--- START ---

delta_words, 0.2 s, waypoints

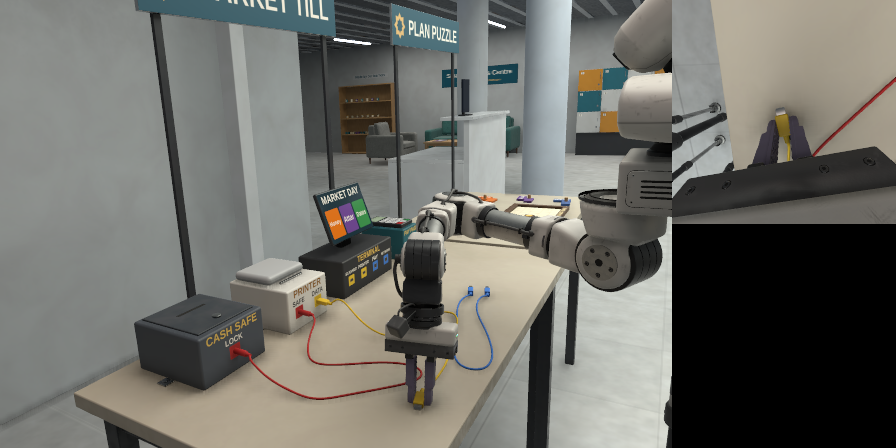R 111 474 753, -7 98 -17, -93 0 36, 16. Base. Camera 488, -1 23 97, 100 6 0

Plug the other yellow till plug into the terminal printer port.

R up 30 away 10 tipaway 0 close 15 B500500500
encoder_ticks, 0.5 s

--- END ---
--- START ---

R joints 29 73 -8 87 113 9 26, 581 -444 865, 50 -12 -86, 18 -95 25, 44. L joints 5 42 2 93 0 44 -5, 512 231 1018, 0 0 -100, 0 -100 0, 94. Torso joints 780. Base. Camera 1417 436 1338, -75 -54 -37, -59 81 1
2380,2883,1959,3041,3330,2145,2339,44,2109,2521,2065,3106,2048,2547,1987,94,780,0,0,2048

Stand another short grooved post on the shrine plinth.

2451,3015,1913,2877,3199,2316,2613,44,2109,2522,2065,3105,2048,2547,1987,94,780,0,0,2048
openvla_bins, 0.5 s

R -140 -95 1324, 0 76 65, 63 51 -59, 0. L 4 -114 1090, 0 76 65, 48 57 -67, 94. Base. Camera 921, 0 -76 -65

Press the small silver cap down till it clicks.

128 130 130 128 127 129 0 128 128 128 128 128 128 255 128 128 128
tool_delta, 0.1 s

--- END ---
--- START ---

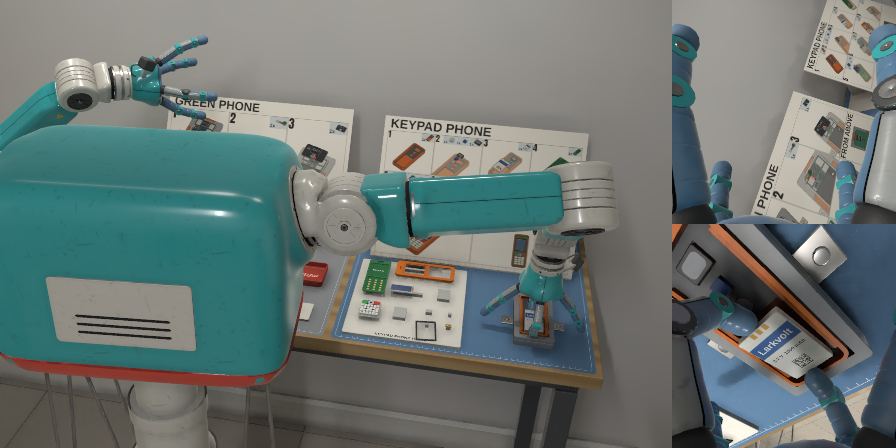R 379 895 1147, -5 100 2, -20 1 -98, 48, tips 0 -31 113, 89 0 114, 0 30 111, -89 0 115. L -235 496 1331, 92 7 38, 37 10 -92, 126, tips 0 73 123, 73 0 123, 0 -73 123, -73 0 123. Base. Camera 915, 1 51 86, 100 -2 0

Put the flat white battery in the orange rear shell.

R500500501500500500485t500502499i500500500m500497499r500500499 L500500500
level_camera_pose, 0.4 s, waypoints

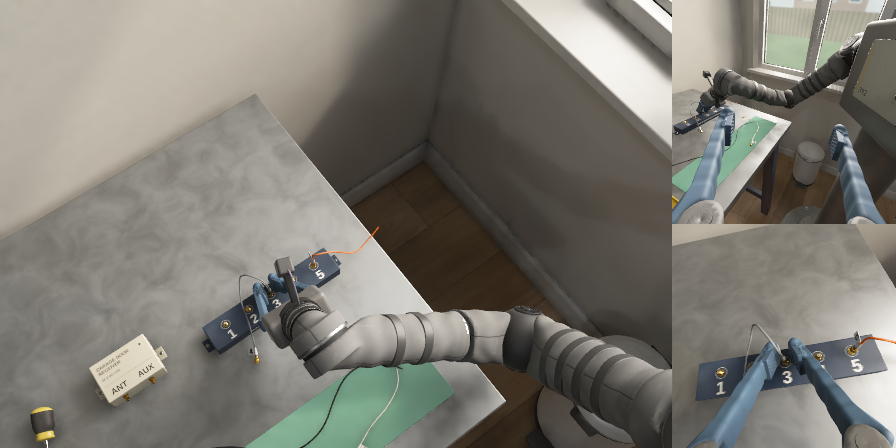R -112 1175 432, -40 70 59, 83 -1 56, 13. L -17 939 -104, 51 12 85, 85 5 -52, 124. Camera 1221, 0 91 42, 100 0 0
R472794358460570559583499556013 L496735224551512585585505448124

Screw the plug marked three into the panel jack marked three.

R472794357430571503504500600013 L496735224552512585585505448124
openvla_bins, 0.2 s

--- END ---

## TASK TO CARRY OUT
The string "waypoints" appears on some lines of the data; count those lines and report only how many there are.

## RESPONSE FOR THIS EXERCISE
2